Pictures were taken, a good time was had by all. Sometime around 2am or so, JohnnyXmas shows up at the door awaking Droops and I out of a dead sleep. Sometime around 4am everyone is in the room. After much talking and laughter in the dark (kinda like camp, only geekier), we all pass out.

I awake on the floor across from Iceknife. I didn't sleep very well that night, and I say I got up at about 9AM. I hang out with Xmas and his girl
Rez and we decide to head out and find food. Now, since I didn't get a nice close up view of Nashville during the day. Well, if anyone has ever been there, you know what its like. Bushwick, Brooklyn. Vagrants on almost every corner. We saw these vagrants at the hotel getting kicked out by the cops. Well, it was hardcore, the houses were shitty. The gas stations were ghettoer than I have ever seen in my life. And apparently, they don't eat. At all. And I was ready to buy a gas station corn dog. Luckily, for my own health and safety Xmas talked me out of that potentially lethal situation.

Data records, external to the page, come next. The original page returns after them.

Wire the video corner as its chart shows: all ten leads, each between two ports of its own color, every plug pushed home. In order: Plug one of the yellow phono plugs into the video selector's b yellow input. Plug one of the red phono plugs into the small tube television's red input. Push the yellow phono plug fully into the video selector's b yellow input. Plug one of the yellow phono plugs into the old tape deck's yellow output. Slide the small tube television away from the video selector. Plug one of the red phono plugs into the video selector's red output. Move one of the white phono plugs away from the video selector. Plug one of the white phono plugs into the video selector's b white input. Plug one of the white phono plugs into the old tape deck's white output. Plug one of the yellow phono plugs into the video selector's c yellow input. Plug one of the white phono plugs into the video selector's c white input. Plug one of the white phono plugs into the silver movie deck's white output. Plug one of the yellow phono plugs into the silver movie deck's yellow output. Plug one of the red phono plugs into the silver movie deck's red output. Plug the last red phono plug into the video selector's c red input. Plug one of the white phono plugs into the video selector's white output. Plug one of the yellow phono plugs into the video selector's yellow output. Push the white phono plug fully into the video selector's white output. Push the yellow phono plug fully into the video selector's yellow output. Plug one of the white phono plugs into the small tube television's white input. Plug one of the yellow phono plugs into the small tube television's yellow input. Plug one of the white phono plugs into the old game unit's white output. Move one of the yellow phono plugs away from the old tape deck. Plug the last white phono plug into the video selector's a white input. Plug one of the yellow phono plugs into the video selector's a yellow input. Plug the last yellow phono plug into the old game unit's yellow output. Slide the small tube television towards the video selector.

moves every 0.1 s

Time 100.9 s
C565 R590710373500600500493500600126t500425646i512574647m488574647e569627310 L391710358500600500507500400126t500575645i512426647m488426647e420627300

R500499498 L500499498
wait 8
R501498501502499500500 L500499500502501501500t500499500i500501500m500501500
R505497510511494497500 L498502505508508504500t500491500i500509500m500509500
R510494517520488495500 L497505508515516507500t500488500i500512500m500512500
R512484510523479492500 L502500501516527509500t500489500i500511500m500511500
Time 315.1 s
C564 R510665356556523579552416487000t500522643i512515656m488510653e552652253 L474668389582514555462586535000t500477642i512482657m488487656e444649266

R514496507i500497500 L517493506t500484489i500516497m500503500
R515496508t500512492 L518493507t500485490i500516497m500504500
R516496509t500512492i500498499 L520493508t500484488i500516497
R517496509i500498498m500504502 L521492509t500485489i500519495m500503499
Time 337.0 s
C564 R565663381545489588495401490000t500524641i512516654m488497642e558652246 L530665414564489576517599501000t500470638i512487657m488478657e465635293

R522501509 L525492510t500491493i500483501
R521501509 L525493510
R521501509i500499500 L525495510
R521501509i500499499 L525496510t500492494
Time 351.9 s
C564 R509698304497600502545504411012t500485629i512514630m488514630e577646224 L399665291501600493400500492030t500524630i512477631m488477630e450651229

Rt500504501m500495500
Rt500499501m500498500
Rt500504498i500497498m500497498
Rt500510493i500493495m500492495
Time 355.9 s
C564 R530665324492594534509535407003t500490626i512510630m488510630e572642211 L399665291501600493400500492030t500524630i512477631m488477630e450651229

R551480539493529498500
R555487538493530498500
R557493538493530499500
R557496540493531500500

We found a Shoneys. A Shoneys with an all you can eat breakfast buffet. Oh yes, Rez, Xmas and I gorged on french toast sticks and eggs and biscuits. We did this until we were satisfied.

I arrive back at the hotel and realize I have to work the snack room. This big room on the 1st floor that has all sorts of free food for the phreakers and hackers. Apparently no one cared about the opening ceremony. Because I was joined by Lucky225, Aestetix and his friends, Xmas and NTheory in the snack room. At about 1pm or so, my shift was up. I got a can of alcoholic energy drink from a chick who said she knows El Jefe and noticed my handle as a PLA lackey. I snag Xmas and Rez and Cessna's brother (somehow) and we head to buy liquor in Xmas' 1991 Saturn SL-1. mc chris blasting the entire way there, we manage to get out alive. We procure whiskey, Boone's Farm mellonball and blue flavoured wine, and Jack Daniels mixers for me. A hasty retreat the hotel as I carry in enough alcohol from outside to drown a small army.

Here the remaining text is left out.